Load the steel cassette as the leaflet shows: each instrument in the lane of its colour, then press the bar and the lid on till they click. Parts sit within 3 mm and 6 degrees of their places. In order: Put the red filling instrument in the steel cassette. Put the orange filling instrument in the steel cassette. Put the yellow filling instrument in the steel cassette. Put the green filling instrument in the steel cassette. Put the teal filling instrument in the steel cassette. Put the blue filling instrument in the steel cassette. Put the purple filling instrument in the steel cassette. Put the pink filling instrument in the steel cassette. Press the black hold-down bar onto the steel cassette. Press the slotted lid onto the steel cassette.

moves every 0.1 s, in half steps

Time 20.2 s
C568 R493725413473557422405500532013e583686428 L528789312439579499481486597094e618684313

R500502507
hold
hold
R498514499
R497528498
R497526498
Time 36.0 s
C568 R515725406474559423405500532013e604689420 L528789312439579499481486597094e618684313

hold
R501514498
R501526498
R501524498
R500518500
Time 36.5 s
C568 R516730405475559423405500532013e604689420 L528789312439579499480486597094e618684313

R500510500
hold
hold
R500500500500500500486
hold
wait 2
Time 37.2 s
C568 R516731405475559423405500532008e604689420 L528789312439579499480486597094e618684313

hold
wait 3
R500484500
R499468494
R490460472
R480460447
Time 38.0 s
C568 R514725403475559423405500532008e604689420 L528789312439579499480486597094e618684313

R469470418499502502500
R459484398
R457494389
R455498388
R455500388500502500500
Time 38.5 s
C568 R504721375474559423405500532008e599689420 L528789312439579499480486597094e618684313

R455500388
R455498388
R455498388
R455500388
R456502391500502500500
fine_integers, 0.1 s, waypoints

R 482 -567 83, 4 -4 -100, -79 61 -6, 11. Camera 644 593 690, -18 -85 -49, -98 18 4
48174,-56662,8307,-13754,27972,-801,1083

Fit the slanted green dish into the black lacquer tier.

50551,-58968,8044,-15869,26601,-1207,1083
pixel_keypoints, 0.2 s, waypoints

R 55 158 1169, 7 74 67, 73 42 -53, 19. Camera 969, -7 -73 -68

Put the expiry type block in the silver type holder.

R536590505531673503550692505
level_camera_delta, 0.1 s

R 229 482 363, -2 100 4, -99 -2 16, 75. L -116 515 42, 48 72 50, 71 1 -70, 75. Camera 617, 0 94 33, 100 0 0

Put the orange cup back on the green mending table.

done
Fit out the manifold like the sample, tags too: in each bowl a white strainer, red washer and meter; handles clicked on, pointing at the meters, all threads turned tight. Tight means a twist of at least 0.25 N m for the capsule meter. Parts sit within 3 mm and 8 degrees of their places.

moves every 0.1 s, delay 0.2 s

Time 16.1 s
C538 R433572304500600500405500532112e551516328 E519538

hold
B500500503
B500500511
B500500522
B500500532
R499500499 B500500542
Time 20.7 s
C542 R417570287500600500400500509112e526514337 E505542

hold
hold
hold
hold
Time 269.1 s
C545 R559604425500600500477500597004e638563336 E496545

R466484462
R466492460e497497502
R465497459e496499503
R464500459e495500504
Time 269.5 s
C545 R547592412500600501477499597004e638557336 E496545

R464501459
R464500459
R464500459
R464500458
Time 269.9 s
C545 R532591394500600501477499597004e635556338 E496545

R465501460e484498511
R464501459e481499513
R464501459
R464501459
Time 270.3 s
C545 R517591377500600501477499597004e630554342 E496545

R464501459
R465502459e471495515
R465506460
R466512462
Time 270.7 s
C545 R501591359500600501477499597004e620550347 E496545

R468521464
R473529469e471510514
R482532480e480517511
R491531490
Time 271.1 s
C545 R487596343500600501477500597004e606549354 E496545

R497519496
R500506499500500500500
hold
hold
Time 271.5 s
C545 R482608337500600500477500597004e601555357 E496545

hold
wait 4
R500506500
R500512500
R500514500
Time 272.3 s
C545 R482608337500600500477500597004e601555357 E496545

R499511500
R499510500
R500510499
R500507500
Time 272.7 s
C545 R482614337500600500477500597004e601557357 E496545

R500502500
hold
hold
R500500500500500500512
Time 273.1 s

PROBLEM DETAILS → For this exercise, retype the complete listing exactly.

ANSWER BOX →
Load the steel cassette as the leaflet shows: each instrument in the lane of its colour, then press the bar and the lid on till they click. Parts sit within 3 mm and 6 degrees of their places. In order: Put the red filling instrument in the steel cassette. Put the orange filling instrument in the steel cassette. Put the yellow filling instrument in the steel cassette. Put the green filling instrument in the steel cassette. Put the teal filling instrument in the steel cassette. Put the blue filling instrument in the steel cassette. Put the purple filling instrument in the steel cassette. Put the pink filling instrument in the steel cassette. Press the black hold-down bar onto the steel cassette. Press the slotted lid onto the steel cassette.

moves every 0.1 s, in half steps

Time 20.2 s
C568 R493725413473557422405500532013e583686428 L528789312439579499481486597094e618684313

R500502507
hold
hold
R498514499
R497528498
R497526498
Time 36.0 s
C568 R515725406474559423405500532013e604689420 L528789312439579499481486597094e618684313

hold
R501514498
R501526498
R501524498
R500518500
Time 36.5 s
C568 R516730405475559423405500532013e604689420 L528789312439579499480486597094e618684313

R500510500
hold
hold
R500500500500500500486
hold
wait 2
Time 37.2 s
C568 R516731405475559423405500532008e604689420 L528789312439579499480486597094e618684313

hold
wait 3
R500484500
R499468494
R490460472
R480460447
Time 38.0 s
C568 R514725403475559423405500532008e604689420 L528789312439579499480486597094e618684313

R469470418499502502500
R459484398
R457494389
R455498388
R455500388500502500500
Time 38.5 s
C568 R504721375474559423405500532008e599689420 L528789312439579499480486597094e618684313

R455500388
R455498388
R455498388
R455500388
R456502391500502500500
fine_integers, 0.1 s, waypoints

R 482 -567 83, 4 -4 -100, -79 61 -6, 11. Camera 644 593 690, -18 -85 -49, -98 18 4
48174,-56662,8307,-13754,27972,-801,1083

Fit the slanted green dish into the black lacquer tier.

50551,-58968,8044,-15869,26601,-1207,1083
pixel_keypoints, 0.2 s, waypoints

R 55 158 1169, 7 74 67, 73 42 -53, 19. Camera 969, -7 -73 -68

Put the expiry type block in the silver type holder.

R536590505531673503550692505
level_camera_delta, 0.1 s

R 229 482 363, -2 100 4, -99 -2 16, 75. L -116 515 42, 48 72 50, 71 1 -70, 75. Camera 617, 0 94 33, 100 0 0

Put the orange cup back on the green mending table.

done
Fit out the manifold like the sample, tags too: in each bowl a white strainer, red washer and meter; handles clicked on, pointing at the meters, all threads turned tight. Tight means a twist of at least 0.25 N m for the capsule meter. Parts sit within 3 mm and 8 degrees of their places.

moves every 0.1 s, delay 0.2 s

Time 16.1 s
C538 R433572304500600500405500532112e551516328 E519538

hold
B500500503
B500500511
B500500522
B500500532
R499500499 B500500542
Time 20.7 s
C542 R417570287500600500400500509112e526514337 E505542

hold
hold
hold
hold
Time 269.1 s
C545 R559604425500600500477500597004e638563336 E496545

R466484462
R466492460e497497502
R465497459e496499503
R464500459e495500504
Time 269.5 s
C545 R547592412500600501477499597004e638557336 E496545

R464501459
R464500459
R464500459
R464500458
Time 269.9 s
C545 R532591394500600501477499597004e635556338 E496545

R465501460e484498511
R464501459e481499513
R464501459
R464501459
Time 270.3 s
C545 R517591377500600501477499597004e630554342 E496545

R464501459
R465502459e471495515
R465506460
R466512462
Time 270.7 s
C545 R501591359500600501477499597004e620550347 E496545

R468521464
R473529469e471510514
R482532480e480517511
R491531490
Time 271.1 s
C545 R487596343500600501477500597004e606549354 E496545

R497519496
R500506499500500500500
hold
hold
Time 271.5 s
C545 R482608337500600500477500597004e601555357 E496545

hold
wait 4
R500506500
R500512500
R500514500
Time 272.3 s
C545 R482608337500600500477500597004e601555357 E496545

R499511500
R499510500
R500510499
R500507500
Time 272.7 s
C545 R482614337500600500477500597004e601557357 E496545

R500502500
hold
hold
R500500500500500500512
Time 273.1 s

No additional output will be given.